DIBOUK
Chorégraphie: Maurice Béjart
Musique: Arnold Schoenberg, Joël Engel, musique traditionnelle juive
Décors et costumes: Thierry Bosquet
Béjart Ballet Lausanne, Jérusalem, mai 1988
Interprètes: Jorge Donn, Grazia Galante, Gil Roman, Axelle ArnoutsRepris dans le spectacle Jérusalem, Cité de la Paix, Paris, septembre 1997
Interprètes: Gil Roman, Sylvie Demandolds, Julien Favreau, Frédéric Tavernini, Vito Luciani, Tommy Pascal, Elisabet Ros, Igor Piovano, Guillaume Jauffret, Domenico Levrè, Stéphane Bourhis, Baptiste Gahon, Mecedes Villanueva, Karline Marion
Le Dibouk est inspiré d’une légende hassidique. Dans un bourg juif, deux amis ont échangé la promesse de marier leurs enfants. Le père du garçon est mort laissant celui-ci dans le dénuement. Peu importe, Hanan s’adonne à l’étude de la Kabbale. Le riche Sender n’entend point donner sa fille Léa à un pauvre. Mais un amour mystique rapproche les jeunes gens. Sender marie Léa au fils d’un autre gros bonnet. Hanan meurt de chagrin, mais son âme désespérée – le dibouk -, prend possession de Léa et se lamente et vocifère par sa bouche. Sender amène sa fille au tsadik, rabbin miraculeux, pour qu’il l’exorcise. Le dibouk est contraint de céder. Léa est libérée; mais au moment où le dibouk la quitte, la vie lui échappe. Les âmes des amoureux se réuniront dans l’au-delà.

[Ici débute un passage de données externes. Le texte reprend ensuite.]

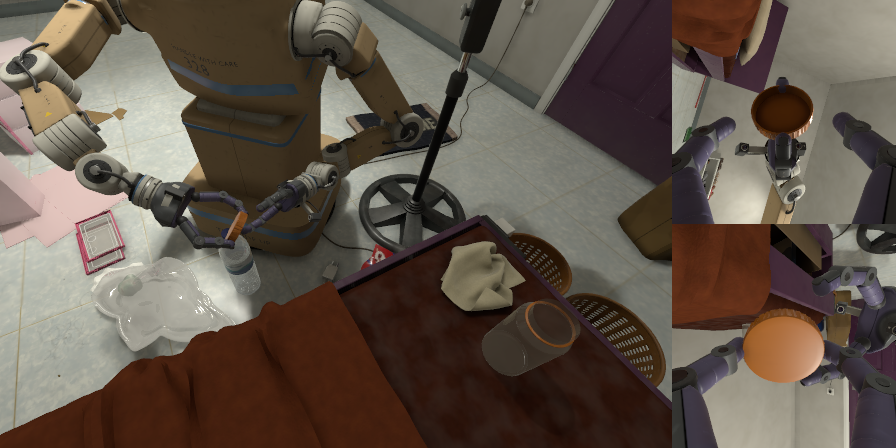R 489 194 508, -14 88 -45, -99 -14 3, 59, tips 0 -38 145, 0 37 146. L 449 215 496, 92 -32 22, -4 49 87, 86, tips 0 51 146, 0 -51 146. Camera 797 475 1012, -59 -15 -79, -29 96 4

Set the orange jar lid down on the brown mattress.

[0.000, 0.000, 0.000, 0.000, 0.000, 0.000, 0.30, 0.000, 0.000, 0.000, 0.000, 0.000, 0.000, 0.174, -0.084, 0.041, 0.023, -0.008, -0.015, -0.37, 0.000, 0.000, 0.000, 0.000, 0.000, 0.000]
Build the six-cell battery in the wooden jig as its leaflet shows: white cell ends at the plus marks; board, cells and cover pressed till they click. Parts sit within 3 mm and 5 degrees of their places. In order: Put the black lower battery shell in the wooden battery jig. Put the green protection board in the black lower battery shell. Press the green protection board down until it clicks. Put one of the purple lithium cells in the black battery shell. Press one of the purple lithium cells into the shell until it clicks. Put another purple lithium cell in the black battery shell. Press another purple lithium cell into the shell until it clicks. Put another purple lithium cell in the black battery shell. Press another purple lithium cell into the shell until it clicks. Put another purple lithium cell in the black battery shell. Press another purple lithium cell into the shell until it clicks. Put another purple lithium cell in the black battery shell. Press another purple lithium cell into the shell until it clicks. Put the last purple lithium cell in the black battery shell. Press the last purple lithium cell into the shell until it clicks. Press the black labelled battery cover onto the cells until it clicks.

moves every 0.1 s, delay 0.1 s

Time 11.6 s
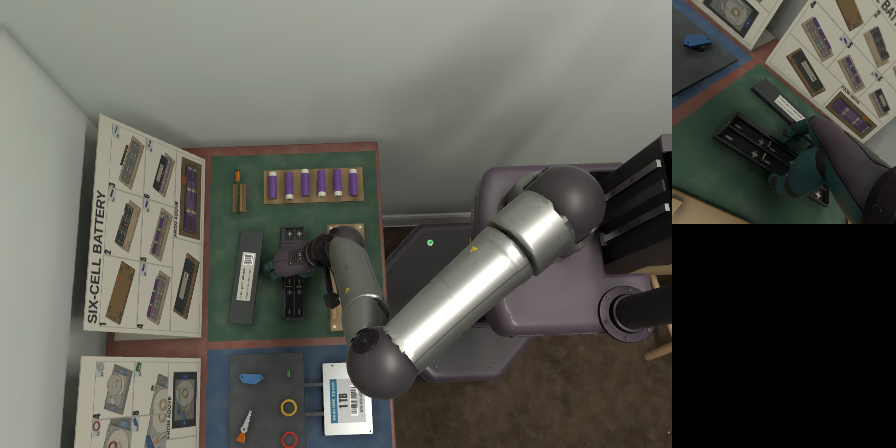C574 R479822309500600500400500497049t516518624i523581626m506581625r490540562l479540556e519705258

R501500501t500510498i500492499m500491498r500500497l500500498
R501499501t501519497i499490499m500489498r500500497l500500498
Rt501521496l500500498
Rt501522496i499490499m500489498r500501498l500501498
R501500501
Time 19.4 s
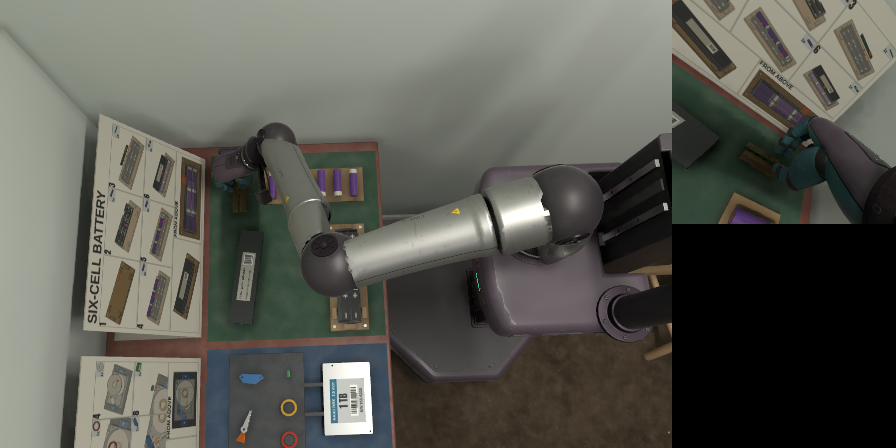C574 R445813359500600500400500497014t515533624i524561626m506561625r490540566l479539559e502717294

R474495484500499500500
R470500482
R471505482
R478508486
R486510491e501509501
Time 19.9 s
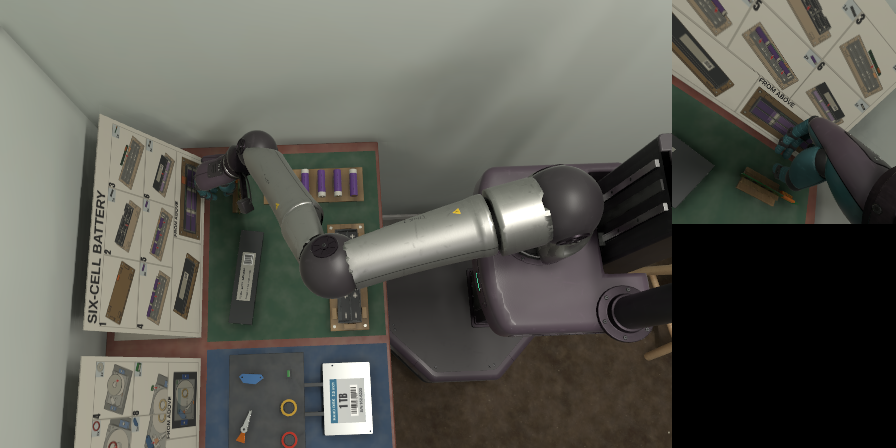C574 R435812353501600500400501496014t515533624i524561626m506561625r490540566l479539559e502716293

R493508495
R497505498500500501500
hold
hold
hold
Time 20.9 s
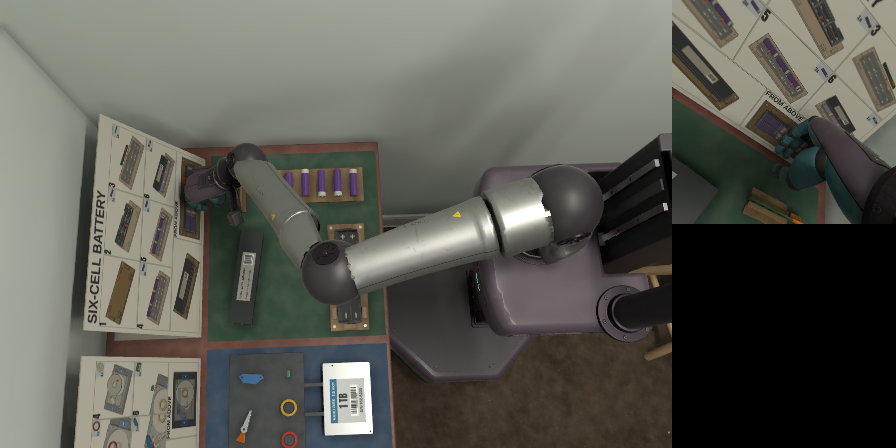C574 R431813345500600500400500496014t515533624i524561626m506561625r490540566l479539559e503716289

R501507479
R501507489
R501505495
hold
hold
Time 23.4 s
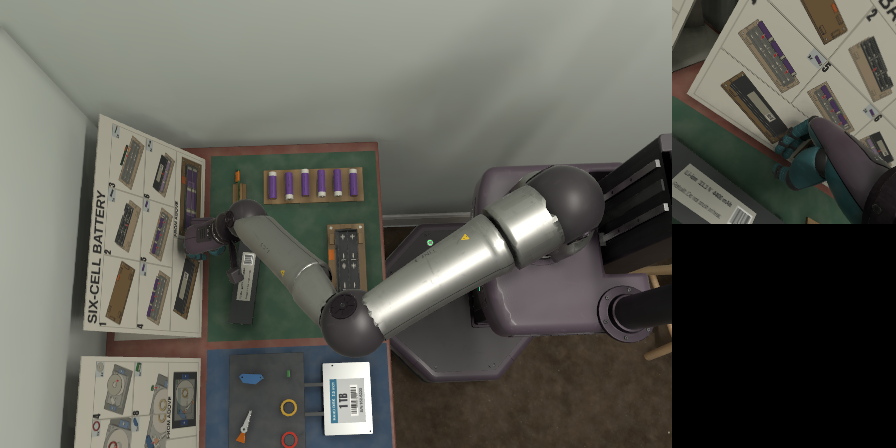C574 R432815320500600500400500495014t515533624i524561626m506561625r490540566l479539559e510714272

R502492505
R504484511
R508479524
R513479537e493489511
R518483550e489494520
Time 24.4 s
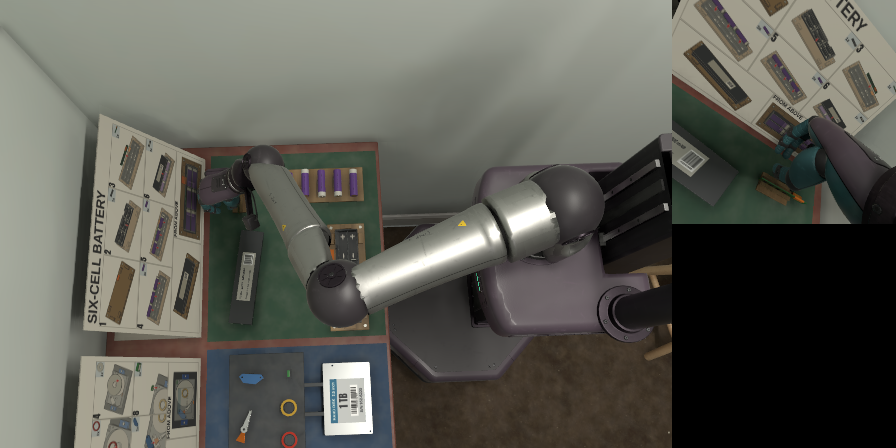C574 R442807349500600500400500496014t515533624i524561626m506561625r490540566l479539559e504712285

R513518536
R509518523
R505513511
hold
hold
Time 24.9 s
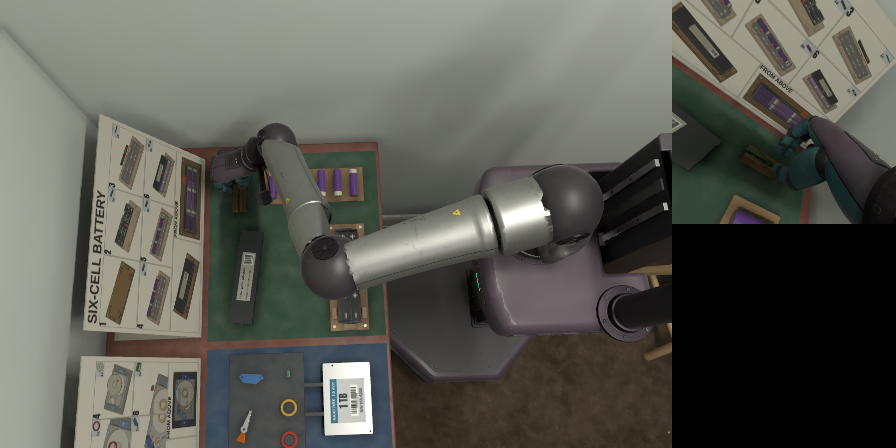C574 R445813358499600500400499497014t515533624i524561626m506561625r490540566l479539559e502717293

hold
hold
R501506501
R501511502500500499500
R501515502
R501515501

(in L’Expressionnisme dans le théâtre européen, CNRS, Paris, 1971)
Le montage musical du ballet de Maurice Béjart s’ouvre par le prélude de la Suite Genesis d’Arnold Schönberg. Suit une alternance d’airs traditionnels (divers interprètes) et d’extraits de la musique de scène du Dibouk de Joel Engel par le Théâtre Habima. De Schönberg encore, le chorégraphe a retenu le Concerto pour violon (1er mouvement et final) avec Pierre Amoyal et le London Symphony Orchestra, une «musique d’accompagnement pour une scène de film» avec Pierre Boulez et le BBC Symphony orchestra, ainsi que la fin d’Un Survivant de Varsovie op. 46.